In the RNN shown in the lecture, A<0> and X<0> are filled with zeros in the start of the training and the first layer should predict yhat<1> which is the probability vector which has the shape of the length of the dictionary. So, we need to select the word with highest probability which will be the next word.
The Model will give out bad results in the start but will improve eventually. Does this makes sense? How does Sampling from the output distribution help because you are selecting at random which has the least probability of being the next word?
In this example, we use random sampling of the output in order to get a wider variety of outputs.
If you only use the output with the highest probability, you only get one prediction, and that’s not very interesting if you’re trying to generate a lot of possible names.
The Point I wanted to mention was if the A<1> was “harry” then the next word should be “Potter” to be the best fit. We don’t want Harry Arora or Harry Kane right. Suppose if there are only 3 words in the entire dictionary.
Whether “potter” is the best fit all depends on what your training data looks like, right? Does it contain any other last names paired with “harry”? The point is that the dictionary is not all that matters: that’s just your vocabulary. The training “corpus” tells you how that vocabulary is combined to form sentences and that’s what is used to train the weights in the RNN node.
So, the solution you provided is not in the context of Next word prediction because the next word prediction works with having the highest probability. is that right?

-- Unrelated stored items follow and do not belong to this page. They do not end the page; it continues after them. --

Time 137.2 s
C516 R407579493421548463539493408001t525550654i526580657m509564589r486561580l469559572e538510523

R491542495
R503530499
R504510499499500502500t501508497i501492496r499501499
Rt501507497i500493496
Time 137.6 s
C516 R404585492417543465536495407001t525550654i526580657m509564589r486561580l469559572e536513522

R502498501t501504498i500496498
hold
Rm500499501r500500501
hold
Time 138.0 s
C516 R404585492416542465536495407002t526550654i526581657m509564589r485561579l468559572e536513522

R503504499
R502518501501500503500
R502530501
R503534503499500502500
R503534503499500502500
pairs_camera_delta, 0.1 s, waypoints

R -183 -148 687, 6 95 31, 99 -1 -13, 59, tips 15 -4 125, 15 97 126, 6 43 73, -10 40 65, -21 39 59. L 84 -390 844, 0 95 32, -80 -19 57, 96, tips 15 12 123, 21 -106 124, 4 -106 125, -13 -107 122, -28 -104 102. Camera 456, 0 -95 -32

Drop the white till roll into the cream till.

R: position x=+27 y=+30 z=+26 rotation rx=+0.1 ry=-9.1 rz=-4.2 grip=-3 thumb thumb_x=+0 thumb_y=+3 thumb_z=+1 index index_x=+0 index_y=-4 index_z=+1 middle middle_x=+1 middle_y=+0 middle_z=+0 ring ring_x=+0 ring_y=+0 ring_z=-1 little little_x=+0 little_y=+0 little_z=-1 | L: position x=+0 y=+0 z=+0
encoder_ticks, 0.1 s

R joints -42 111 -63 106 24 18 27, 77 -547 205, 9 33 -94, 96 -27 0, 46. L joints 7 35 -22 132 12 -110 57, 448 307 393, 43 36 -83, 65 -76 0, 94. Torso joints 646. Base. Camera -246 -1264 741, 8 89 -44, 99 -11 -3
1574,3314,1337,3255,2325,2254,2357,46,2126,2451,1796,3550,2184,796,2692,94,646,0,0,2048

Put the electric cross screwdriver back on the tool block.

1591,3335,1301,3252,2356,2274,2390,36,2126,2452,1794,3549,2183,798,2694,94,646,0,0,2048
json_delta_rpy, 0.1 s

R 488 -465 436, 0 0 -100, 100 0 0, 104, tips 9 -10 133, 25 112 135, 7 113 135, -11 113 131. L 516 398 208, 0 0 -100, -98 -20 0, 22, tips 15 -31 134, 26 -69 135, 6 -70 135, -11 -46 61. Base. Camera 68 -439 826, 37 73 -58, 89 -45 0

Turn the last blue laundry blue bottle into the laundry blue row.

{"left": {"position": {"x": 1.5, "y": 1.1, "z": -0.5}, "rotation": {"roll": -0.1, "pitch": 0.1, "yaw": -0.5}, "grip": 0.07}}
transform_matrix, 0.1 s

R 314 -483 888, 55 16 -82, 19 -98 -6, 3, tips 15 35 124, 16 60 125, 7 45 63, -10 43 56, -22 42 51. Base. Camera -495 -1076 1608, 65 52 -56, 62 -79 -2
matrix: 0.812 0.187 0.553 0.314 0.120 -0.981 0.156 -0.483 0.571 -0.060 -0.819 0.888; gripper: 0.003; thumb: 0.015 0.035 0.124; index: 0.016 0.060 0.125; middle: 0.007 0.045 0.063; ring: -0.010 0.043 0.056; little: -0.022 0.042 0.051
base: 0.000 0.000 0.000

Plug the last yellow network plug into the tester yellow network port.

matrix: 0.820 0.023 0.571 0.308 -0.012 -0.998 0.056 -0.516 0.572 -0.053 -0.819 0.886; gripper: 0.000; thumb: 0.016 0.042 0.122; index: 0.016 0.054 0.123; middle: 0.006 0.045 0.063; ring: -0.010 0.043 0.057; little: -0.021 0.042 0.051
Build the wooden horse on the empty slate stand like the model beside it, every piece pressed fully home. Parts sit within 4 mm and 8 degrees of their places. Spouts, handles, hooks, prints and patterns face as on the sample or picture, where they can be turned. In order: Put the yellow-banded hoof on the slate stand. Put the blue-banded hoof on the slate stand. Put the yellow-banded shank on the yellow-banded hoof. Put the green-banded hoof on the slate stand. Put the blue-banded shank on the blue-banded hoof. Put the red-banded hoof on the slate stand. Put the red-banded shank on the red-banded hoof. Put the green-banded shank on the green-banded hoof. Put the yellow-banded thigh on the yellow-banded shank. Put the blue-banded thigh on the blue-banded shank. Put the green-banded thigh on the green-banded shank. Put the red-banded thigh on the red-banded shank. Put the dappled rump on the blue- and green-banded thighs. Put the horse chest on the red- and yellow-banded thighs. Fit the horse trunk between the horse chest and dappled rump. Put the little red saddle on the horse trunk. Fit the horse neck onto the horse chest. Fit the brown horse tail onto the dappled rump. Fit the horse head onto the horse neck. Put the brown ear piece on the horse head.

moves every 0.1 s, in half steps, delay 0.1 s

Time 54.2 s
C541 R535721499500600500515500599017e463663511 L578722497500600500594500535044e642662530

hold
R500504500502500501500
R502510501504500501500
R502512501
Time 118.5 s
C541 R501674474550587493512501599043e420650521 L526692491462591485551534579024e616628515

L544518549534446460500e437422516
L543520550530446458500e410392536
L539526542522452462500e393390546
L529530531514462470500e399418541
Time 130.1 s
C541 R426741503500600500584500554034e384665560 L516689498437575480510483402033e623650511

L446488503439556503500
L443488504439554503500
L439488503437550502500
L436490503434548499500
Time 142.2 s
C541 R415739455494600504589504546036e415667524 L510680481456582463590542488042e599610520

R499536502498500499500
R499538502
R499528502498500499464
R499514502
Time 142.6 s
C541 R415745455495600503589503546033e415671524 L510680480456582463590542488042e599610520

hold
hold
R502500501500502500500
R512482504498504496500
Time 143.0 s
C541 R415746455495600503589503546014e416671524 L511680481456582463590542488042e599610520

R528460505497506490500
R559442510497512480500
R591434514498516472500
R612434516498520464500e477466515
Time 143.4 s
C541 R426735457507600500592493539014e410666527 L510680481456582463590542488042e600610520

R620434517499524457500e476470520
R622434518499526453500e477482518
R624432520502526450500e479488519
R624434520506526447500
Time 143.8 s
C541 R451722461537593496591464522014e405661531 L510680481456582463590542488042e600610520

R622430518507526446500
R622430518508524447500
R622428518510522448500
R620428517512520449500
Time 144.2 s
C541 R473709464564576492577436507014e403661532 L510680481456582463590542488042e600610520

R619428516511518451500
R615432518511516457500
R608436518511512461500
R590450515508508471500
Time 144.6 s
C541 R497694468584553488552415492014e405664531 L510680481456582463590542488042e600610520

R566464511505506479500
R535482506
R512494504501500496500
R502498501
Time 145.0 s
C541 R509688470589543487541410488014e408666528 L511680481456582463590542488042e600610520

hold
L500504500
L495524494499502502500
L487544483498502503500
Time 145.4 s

Sorry, I think we are talking at cross purposes here. Yes, this is all based on selecting high probability next words: that’s what the model is trained to do. But Tom’s earlier point is that when you use the trained model to do the sampling, they introduce another level of randomness by selecting randomly from the highest probability possible words, so that we don’t get the same result if we rerun with the same inputs. They don’t just always select the single highest probability next word or next letter in the case of the dinosaur names.